Hello from the other side: How machines learn to speak better

27. October, 2022 | Maximilian Vogel

This article is based on my presentation at the 5th Annual International Conference CURPAS on Autonomous Systems at the Center for Aeronautics and Astronautics (Zentrum für Luft- und Raumfahrt) in Wildau, Germany.

How do we interact with the machine sphere?

Many autonomous systems – for example, the bus that drives through Tegel without a driver, or the pizza delivery drone – currently still have a human attendant who intervenes if something goes wrong. This person can respond when passengers ask questions.

For the moment and for the proof of concept such an attendant is great. In the long term, however, the device must be able to explain itself. We can’t have complex devices driving around if they can’t interact with the environment.

How can such a user interface look like?

How do we interact with people?

If we look at the main points of contact with machines, we see that the simplicity of the control methods decreases with the range of interaction, and communication becomes more difficult: I can turn a device on and off with a simple switch – but not very much more. I can’t trigger complex actions.

In contrast, we see a sweet spot in the use of speech: It can be used to trigger many interactions. At the same time, this type of communication is easy and natural for most people to use.

So why hasn’t voice control really caught on yet?

Many speech interfaces are not good enough in terms of quality and have a terrible user experience. The machines still have a hard time recognizing the user’s wishes. I don’t know what the thing can do, and I usually have to learn it the hard way: I’m frustratingly often told that it does not understand me.
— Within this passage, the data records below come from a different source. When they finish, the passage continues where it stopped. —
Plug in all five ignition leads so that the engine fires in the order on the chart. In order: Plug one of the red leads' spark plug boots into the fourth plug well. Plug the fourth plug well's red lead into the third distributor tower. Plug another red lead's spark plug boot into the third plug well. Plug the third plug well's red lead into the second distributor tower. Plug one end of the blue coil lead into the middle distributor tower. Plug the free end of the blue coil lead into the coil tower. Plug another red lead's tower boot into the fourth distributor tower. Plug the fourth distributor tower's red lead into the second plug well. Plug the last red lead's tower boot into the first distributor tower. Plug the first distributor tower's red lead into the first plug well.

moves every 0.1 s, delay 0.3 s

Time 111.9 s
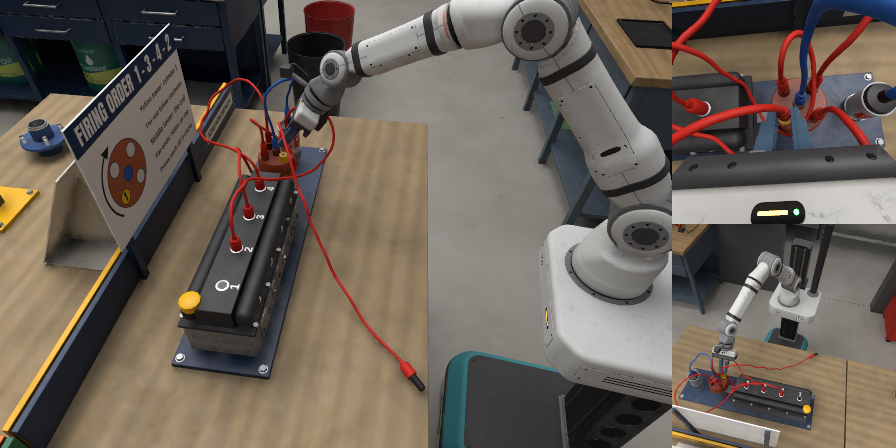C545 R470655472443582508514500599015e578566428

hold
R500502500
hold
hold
The first commercial speech applications were designed to look like a graphical user interface: The systems performed exactly the tasks that were stored in the portfolio. In the meantime, voice assistants have become much broader: The machines can be addressed more generally. Meanwhile, Alexa can respond to me if I tell her I love her. So voice assistants are evolving from voice automata to machine beings.

Why do we model a machine into a human-like person?
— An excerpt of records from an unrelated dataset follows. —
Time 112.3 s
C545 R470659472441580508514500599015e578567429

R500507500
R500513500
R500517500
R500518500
If a machine understands natural language and can converse beyond its portfolio skills, the uncertainty in communication is reduced: For humans, the machine is now no longer an unknown thing, but a specimen of a familiar category: I can talk to it like a human.

Xiaoice, is a speech system from Microsoft China, as an avatar, the system has been given the character of a young girl. Many people chat with the software for hours. It has more than 40 million users. This system is based on the Large Language Models.

What are these Large Language Models?

From rule-based to Large Language Models

In Large Language Models (LLM), the system is pre-trained with several terabytes of Internet texts. Base on this, the model is able to speak in natural language and answer factual and logical questions. I’m having a conversation with someone who has read Wikipedia. Completely. And in all languages. Then, with specific training, I can tweak it for a specific task.

LLMs work best in English. This is because the LLMs are fed with internet data and most of the material on the web is in English.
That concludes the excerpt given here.